The Business Combination Agreement and the foregoing summary thereof have been included in this Current Report to provide investors and shareholders with information regarding its terms. It is not intended to provide any other factual information about ALCY, Pubco, Newco and the Company or any of their respective subsidiaries or affiliates. The representations, warranties and covenants contained in the Business Combination Agreement were made only for purposes of that agreement and as of specific dates, were solely for the benefit of the parties to the Business Combination Agreement, may be subject to limitations agreed upon by the contracting parties, including being qualified by disclosures not reflected in the Business Combination Agreement, were made for the purpose of allocating contractual risk between the parties to the Business Combination Agreement instead of establishing matters as facts, and may be subject to standards of materiality applicable to the contracting parties that differ from those applicable to investors or shareholders and reports and documents filed with the SEC. Investors and shareholders are not third party beneficiaries under the Business Combination Agreement and should not rely on the representations, warranties and covenants or any descriptions thereof as characterizations of the actual state of facts or condition of ALCY, Pubco, Newco, or the Company or any of their respective subsidiaries or affiliates. Moreover, information concerning the subject matter of the representations and warranties may change after the date of the Business Combination Agreement, which subsequent information may or may not be fully reflected in ALCY’s public disclosures.
The foregoing summary of the Business Combination Agreement does not purport to be complete and is qualified in its entirety by reference to the actual Business Combination Agreement, which is filed as Exhibit 2.1 hereto, and which is incorporated by reference herein.
Additional Agreements Executed at the Signing of the Business Combination Agreement
Support and Non-Redemption Agreement
In connection with the Business Combination Agreement, ALCY, Pubco, certain shareholders of ALCY (“ALCY Securityholders”), the Company and the directors and officers of ALCY entered into a support and non-redemption agreement (the “Support and Non-Redemption Agreement”) providing that, among other things, (a) ALCY Securityholders and the respective directors and officers of each of ALCY and Pubco will vote their equity securities of ALCY in favor of the Parent Proposals (as defined in the Business Combination Agreement), (b) ALCY Securityholders will not exercise their Redemption Rights (as defined in the Business Combination Agreement) and (c) ALCY Securityholders will waive any adjustment to the conversion ratio set forth in the Parent Organizational Documents (as defined in the Business Combination Agreement).

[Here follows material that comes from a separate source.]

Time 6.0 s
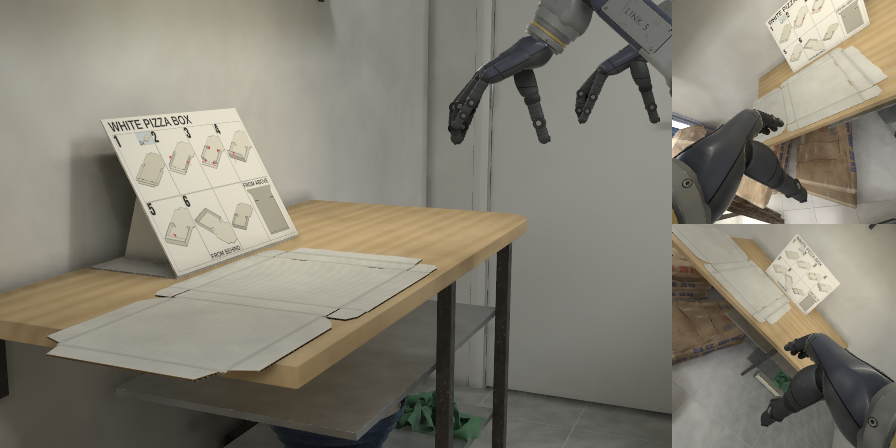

The foregoing description of the Support and Non-Redemption Agreement does not purport to be complete and is qualified in its entirety by the terms and conditions of the Support and Non-Redemption Agreement, a copy of which is filed as Exhibit 10.1 hereto and incorporated by reference herein.
Support Agreement
ALCY, Pubco, the Company, and certain equity holders of the Company (the “Company Securityholders”) entered into a support agreement (the “Support Agreement”) providing that, among other things, such Company Securityholders will vote their equity securities of the Company in favor of the transactions contemplated by the Business Combination Agreement and the Merger.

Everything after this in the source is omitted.